I’d been to Las Vegas before on business but rarely done anything cool or vaguely scandalous. Some years back I played a little blackjack at the Showboat (so off the strip, you might not know the strip existed) and was so nervous and clueless that I didn’t enjoy it. I’d gone to a nice dinner at a steakhouse once on a biz trip, and gone swimming once with Kat. Most of time I’ve been there for meetings or conferences or trade shows and I was just focused on business.
Midway had an event this week and I went to get the scoop on their upcoming games. After the demos and the parties, I went to the Luxor to finally play poker for real. My local card room is a little expensive for my tastes ($3/$6, which means you kind of have to buy in for $100 to be competitive) and both times I’ve gone, I didn’t enjoy it at all. I was assured that Vegas was more relaxed, more fun, and more drunk.
All in all, it was good. I did not come out ahead. In fact, I was $100 down after two $50 buy-ins, and with the second one, I was all-in and pulled a straight to win a $40 pot, which kept me playing for a good while longer. But I enjoyed playing poker in Vegas for several hours, so I know I was buying the experience more than anything. That win just bought me more time.

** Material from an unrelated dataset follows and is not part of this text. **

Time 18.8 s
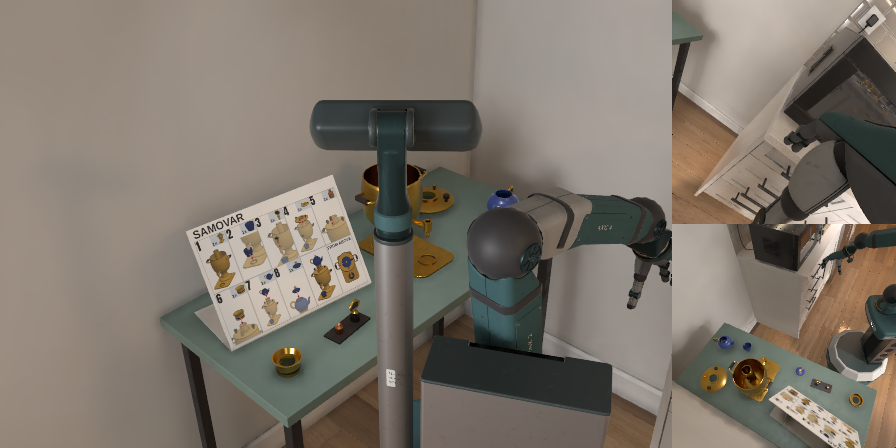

I saw the kind of play I expected on a low-stakes table ($1/$2 limit), which is to say “reckless and hoping to catch a card on the river, which happened to me once and everybody else a lot.” I mean, I can’t complain because at low stakes, some people literally play any two cards and see what happens. Tonight, they won a lot — lots of unsuited, disconnected cards took the pot. One of the Mandalay Bay employees said he felt 60-70% of limit games were decided on the river, and that held up at our table. And like I said, some of the play was just horrible so you find yourself going “You’re kidding, THAT won?” But again, that’s poker, and lousy play/crappy cards being rewarded sometimes is part of the game. A lot can happen in seven cards.
The only thing that left a bad taste in my mouth is when a few side conversations were struck up in Spanish. I don’t mean that to sound xenophobic, but I’ve read a book or two on poker cheating at casinos, and collusion is the number one way to cheat. Speaking in a different language is the easiest way to do that. Mandalay Bay’s rules actually explicitly prohibit table conversations in any language but English for just that reason…but I wasn’t playing there. So when these chats en Espanol showed up at my table at the Luxor and were not addressed for a very long time, I did get a little put off. I kind of stayed around longer because I wanted to take some of their possibly-ill-gotten chips, so I might have quit a little earlier if the rule had been handed down. Then again, maybe not. And maybe it’s not a rule at the Luxor, but the third or fourth dealer in did finally say something, so I have to believe it’s common across all the casinos. It didn’t help that one of the Spanish-speaking guys said “Talk, talk!” when I casually struck up a conversation with other people. And then he changes his seat to be right next to his buddy? It all just seemed suspicious.
That said, my mistakes were still my own, and many times I simply didn’t have the cards when someone else did. I was victim to a lot of overcards. I played pretty smart overall, though I did chase a few things I shouldn’t have, and I probably was not aggressive enough (or consistently aggressive). In the end, it was $100 of education. I’d do it again. But when I do, I’m gonna bust out some Latin or something.